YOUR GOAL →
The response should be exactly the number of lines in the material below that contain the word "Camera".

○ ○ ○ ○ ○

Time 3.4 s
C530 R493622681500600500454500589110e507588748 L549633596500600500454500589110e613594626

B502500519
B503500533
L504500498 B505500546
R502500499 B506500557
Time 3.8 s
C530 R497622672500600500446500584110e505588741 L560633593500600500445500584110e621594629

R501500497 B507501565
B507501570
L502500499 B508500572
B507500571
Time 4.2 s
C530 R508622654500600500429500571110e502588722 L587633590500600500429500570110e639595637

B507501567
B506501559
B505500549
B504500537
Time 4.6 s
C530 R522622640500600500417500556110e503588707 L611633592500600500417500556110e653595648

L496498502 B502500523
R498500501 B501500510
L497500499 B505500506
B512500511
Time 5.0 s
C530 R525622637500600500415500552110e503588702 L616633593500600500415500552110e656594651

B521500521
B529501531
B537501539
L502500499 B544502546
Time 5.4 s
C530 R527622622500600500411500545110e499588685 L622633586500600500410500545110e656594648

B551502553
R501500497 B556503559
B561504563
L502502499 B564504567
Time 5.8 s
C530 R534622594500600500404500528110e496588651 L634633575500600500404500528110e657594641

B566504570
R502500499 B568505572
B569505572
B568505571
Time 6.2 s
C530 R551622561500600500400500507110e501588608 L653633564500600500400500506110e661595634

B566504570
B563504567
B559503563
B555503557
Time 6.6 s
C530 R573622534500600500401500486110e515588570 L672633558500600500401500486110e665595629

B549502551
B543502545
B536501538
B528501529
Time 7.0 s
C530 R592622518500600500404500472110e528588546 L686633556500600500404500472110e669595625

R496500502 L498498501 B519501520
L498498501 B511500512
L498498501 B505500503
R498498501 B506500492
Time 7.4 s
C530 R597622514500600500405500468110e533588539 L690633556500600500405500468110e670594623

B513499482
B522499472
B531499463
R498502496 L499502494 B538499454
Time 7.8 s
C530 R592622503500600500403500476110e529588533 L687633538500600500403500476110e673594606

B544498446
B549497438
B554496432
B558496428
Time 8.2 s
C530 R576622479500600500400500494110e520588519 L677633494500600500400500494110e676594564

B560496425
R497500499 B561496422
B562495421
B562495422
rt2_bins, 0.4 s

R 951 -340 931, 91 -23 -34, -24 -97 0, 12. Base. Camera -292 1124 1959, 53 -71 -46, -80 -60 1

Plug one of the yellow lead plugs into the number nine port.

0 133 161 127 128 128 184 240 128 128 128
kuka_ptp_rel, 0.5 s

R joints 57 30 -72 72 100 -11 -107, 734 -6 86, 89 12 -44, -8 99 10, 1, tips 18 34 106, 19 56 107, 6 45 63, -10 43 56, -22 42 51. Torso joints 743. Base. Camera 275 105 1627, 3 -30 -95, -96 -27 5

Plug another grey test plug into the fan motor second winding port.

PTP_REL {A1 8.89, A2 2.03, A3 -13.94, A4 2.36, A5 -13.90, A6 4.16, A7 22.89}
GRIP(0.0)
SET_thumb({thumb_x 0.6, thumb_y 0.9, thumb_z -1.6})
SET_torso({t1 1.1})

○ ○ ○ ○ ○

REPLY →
2